Post by **jsmorley** » August 12th, 2013, 4:04 pm

We're excited to announce Unicode support for Lua! To enable Unicode support for your script, you must encode your .lua script file in the UTF-16 LE encoding (also known as UCS-2 in some programs). If you're using plain old Notepad, you can select Save As... and then Unicode in the Encoding selection.

poiru.png

After the file encoding has been changed to UTF-16 LE, you can..
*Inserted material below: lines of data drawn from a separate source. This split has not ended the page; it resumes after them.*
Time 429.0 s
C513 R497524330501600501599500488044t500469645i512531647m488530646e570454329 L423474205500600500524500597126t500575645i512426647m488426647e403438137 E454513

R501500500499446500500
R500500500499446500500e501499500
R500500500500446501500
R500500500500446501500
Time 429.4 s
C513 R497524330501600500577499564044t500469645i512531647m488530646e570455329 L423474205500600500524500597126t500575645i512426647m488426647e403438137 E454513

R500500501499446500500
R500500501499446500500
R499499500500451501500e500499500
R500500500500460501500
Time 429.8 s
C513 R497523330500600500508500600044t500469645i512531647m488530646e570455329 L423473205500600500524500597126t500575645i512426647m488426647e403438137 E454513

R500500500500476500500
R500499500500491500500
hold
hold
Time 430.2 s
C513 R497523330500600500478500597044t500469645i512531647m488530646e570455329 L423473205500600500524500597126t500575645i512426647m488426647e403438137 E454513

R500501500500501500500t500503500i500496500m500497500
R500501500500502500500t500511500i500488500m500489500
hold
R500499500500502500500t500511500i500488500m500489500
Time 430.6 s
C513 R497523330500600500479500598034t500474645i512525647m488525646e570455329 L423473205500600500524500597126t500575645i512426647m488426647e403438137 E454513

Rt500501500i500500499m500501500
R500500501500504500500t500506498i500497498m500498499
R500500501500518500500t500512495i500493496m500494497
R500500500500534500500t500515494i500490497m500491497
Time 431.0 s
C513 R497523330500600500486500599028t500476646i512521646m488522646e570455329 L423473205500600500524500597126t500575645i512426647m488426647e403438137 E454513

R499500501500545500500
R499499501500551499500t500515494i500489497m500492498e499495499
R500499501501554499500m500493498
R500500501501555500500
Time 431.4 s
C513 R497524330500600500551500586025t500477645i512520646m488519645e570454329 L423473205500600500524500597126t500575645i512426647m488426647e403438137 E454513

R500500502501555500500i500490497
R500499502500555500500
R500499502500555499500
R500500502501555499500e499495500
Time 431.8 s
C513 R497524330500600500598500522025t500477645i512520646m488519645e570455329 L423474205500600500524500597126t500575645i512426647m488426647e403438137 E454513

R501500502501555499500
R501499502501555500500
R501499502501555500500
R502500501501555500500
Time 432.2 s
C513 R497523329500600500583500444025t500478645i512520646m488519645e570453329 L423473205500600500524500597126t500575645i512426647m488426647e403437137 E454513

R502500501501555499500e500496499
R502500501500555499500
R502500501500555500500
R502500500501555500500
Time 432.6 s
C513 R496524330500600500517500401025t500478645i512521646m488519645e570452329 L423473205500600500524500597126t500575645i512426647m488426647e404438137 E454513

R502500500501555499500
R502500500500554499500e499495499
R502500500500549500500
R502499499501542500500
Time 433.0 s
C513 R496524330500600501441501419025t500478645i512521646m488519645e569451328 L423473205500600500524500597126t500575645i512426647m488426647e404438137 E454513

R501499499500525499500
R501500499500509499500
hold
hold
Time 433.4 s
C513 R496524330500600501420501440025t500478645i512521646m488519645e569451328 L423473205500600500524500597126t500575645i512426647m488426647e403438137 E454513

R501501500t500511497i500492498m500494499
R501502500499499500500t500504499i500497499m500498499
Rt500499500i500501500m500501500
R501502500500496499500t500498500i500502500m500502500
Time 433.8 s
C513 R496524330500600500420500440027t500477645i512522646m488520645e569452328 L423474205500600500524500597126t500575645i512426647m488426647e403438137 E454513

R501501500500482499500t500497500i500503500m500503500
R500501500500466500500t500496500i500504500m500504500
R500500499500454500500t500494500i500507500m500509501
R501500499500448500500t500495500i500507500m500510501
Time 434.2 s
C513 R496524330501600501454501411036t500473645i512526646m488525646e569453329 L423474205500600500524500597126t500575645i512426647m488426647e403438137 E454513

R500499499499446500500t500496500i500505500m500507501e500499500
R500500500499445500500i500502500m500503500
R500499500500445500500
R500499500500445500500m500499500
Use Unicode characters in the script itself. For example, print("ユニコード") is valid code.
Retrieve Unicode values from Rainmeter. For example, measure:GetStringValue() will return a string with Unicode characters intact. Previously, Unicode characters were replaced with a question mark.

Important note:

Internally, the Lua strings are stored in the UTF-8 format. UTF-8 is a multibyte character encoding, which basically means that a single index of a string is not necessarily enough to represent one character. ASCII characters (such as B or x) can be represented in one index. Consider this example:

Code: Select all

function Initialize()
	local s = "A"
	print("The length of s is " .. s:len())
end

That will log "The length of s is 1", as expected. Now, instead of the ASCII character A, let's use the Japanese character ユ.

Code: Select all

function Initialize()
	local s = "ユ"
	print("The length of s is " .. s:len())
end

This, surprisingly, will print "The length of s is 3"! It is beyond the scope of this post to explain why this is so. However, what you need to know is that a single character may not necessarily have a length of 1. It may be 2, 3, or even more in some cases. In your Unicode scripts, you should never attempt to split a string based on arbitrary index. Consider this example:

Code: Select all

function Initialize()
	local s = "ABC 汉堡包 DEF"
	print(s:sub(0, 3)) -- this prints "ABC"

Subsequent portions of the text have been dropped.